In case there was any doubt, Ed Kilgore reminds us that Trump and the GOP are one and the same:
[B]roken down by party ID, it turns out Trump is more popular among Republicans than W. or Poppy Bush, Gerald Ford, or even the beloved Ike. At 7.20, he trails only the Gipper (8.03) in the esteem of his fellow partisans. To put that in context, Trump’s rating among Republicans is higher than JFK’s (7.09) among Democrats.
Within his own party, Trump’s actually up there in that territory where you’d expect people to start naming babies after him. You never know with a strange and erratic man like him what the future will hold; he seems entirely capable of the kind of self-destruction that brought down Nixon. But for now, the idea that he is going to be vulnerable to a primary challenge in 2020 or that the GOP will return to its pre-Trump legacy after he’s gone seems highly improbable. They love this guy.
Margaret Hartmann at New York Magazine analyzes Mitt Romney’s epic cave-in:
[I]t took Romney less than 40 minutes to accept Trump’s endorsement.
Who knew Romney was so prone to self-sabotage?
On a final note, here is Paul Krugman’s latest on the modern Republican Party:
[I]f you step back a bit and think about it, Trump’s latest outbursts were very much in character — and I don’t just mean his personal character. When did you last see a member of the Trump administration, or for that matter any prominent Republican, admit error or accept responsibility for problems?

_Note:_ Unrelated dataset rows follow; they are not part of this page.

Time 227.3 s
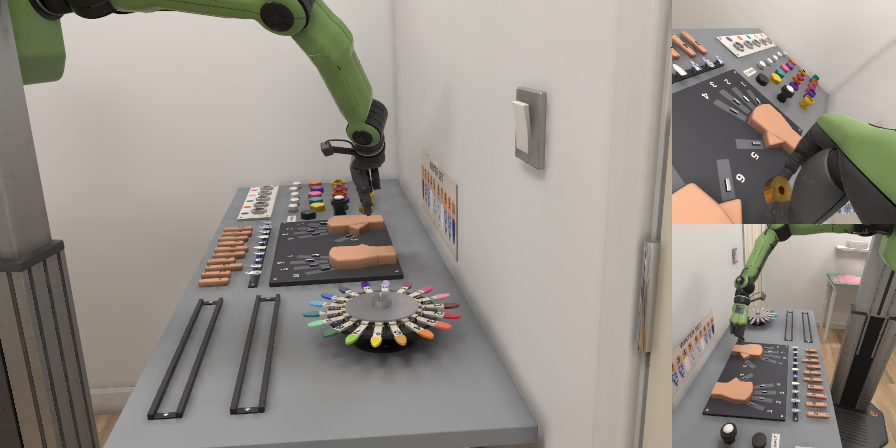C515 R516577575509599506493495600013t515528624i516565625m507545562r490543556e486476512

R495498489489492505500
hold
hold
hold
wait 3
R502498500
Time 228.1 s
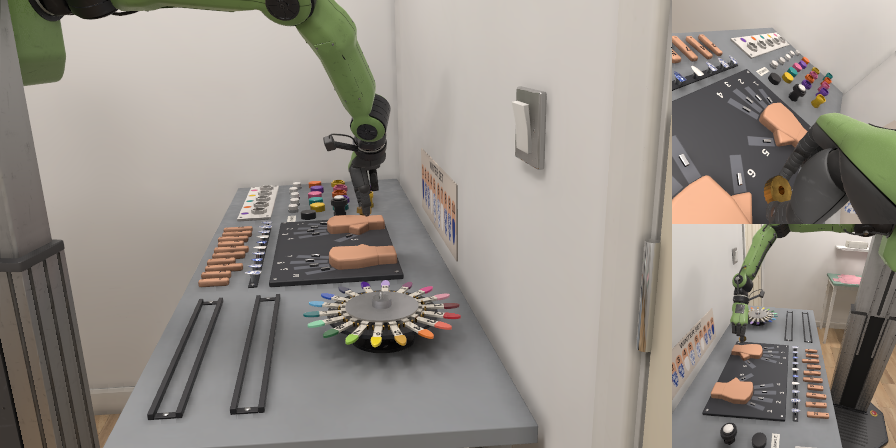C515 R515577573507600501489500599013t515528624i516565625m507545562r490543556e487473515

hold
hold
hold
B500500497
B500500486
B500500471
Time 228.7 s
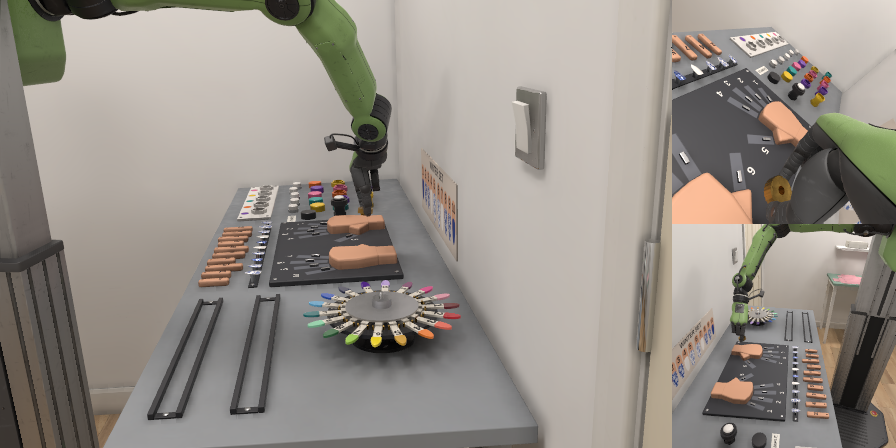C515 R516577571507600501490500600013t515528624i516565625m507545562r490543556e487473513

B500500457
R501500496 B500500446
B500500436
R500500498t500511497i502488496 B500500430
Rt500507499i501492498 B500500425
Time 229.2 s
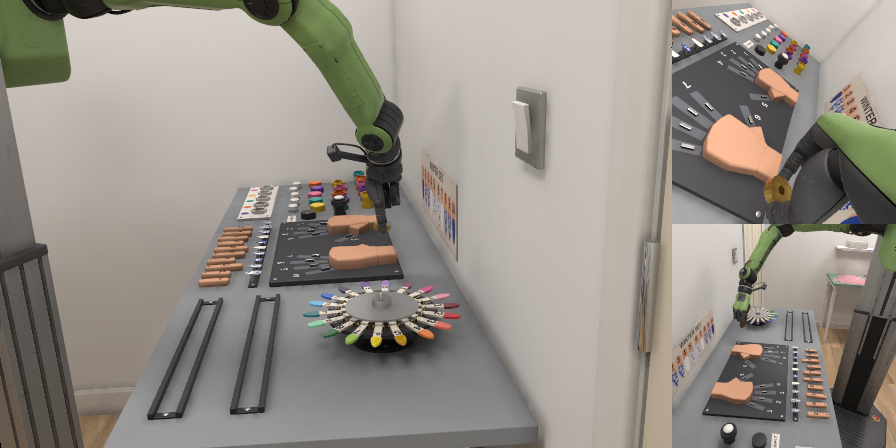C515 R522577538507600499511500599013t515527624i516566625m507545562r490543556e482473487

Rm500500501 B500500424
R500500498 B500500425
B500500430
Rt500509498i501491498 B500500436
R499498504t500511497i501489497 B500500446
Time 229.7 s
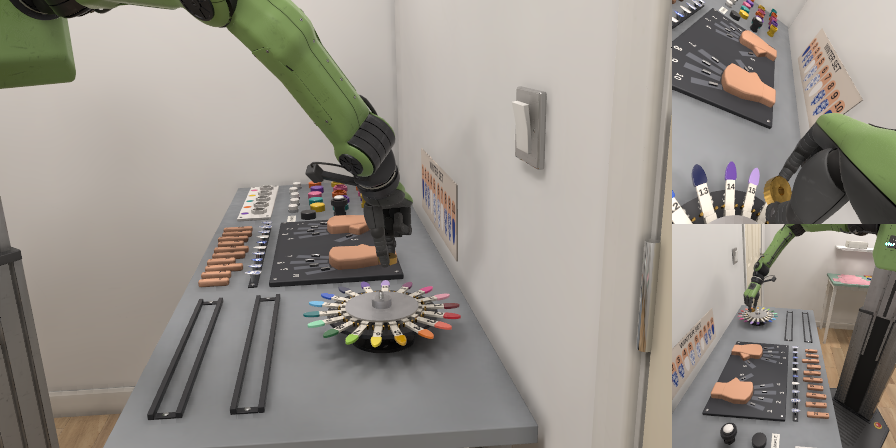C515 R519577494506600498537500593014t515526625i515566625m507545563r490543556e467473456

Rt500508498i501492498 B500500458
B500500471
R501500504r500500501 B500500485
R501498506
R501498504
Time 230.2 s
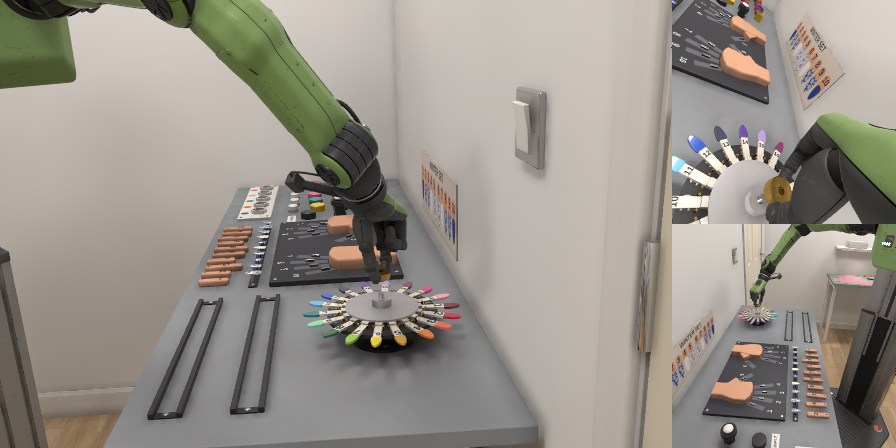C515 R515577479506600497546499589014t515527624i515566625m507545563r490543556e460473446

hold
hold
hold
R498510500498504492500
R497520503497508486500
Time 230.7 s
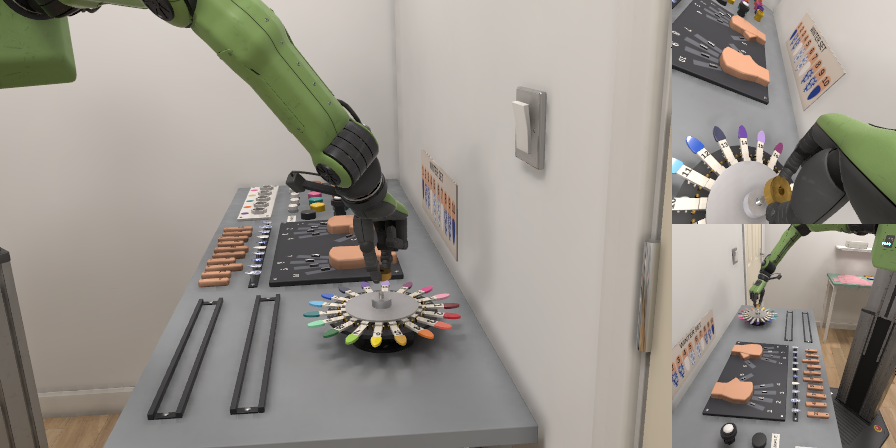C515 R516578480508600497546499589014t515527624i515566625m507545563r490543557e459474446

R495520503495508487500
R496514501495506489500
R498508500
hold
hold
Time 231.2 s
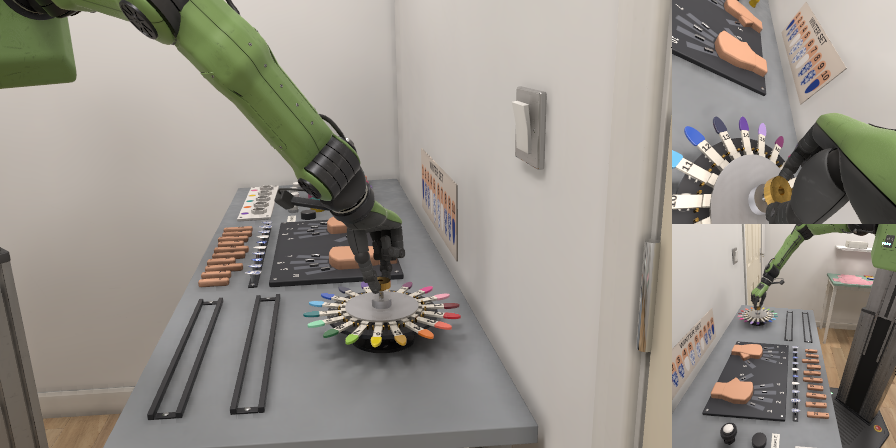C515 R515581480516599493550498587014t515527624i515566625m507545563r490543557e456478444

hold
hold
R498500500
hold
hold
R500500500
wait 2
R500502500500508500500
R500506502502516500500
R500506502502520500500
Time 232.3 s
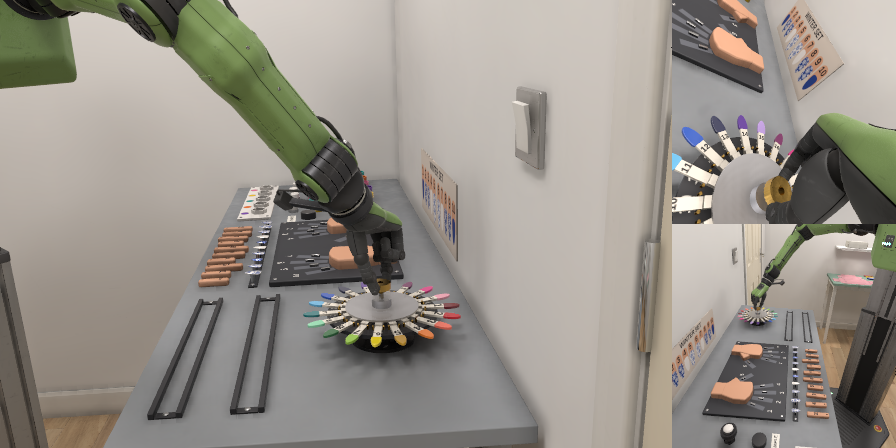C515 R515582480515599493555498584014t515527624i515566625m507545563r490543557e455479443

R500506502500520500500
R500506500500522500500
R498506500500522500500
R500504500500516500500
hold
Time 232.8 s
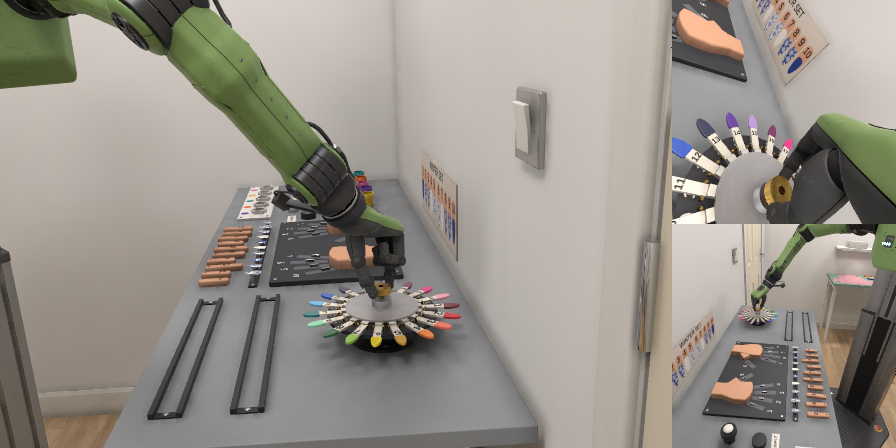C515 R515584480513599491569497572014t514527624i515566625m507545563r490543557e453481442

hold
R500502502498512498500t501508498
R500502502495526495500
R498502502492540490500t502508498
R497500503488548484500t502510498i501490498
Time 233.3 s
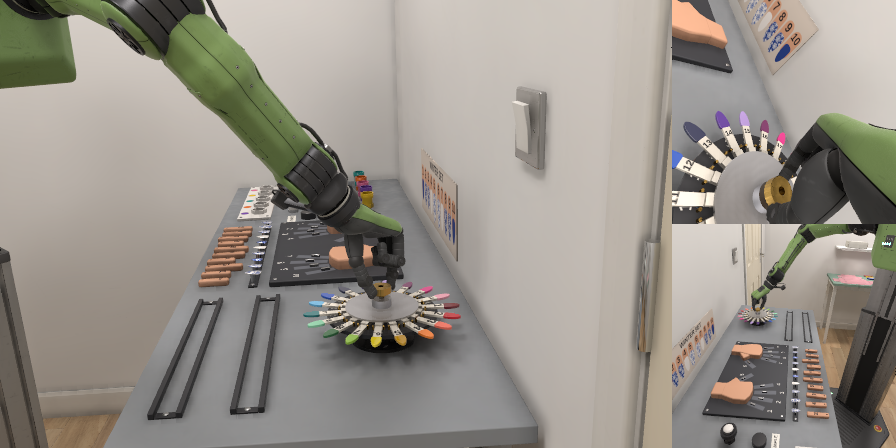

Don’t say that it has always been that way, that it’s just the way people are. On the contrary, taking responsibility for your actions — what my parents called being a mensch — used to be considered an essential virtue in politicians and adults in general. And in this as in so many things, there’s a huge asymmetry between the parties. Of course not all Democrats are honest and upstanding; but as far as I can tell, there’s almost nobody left in the G.O.P. willing to take responsibility for, well, anything.
And I don’t think this is an accident. The sad content of modern Republican character is a symptom of the corruption and hypocrisy that has afflicted half of our body politic — a sickness of the soul that manifests itself in personal behavior as well as policy.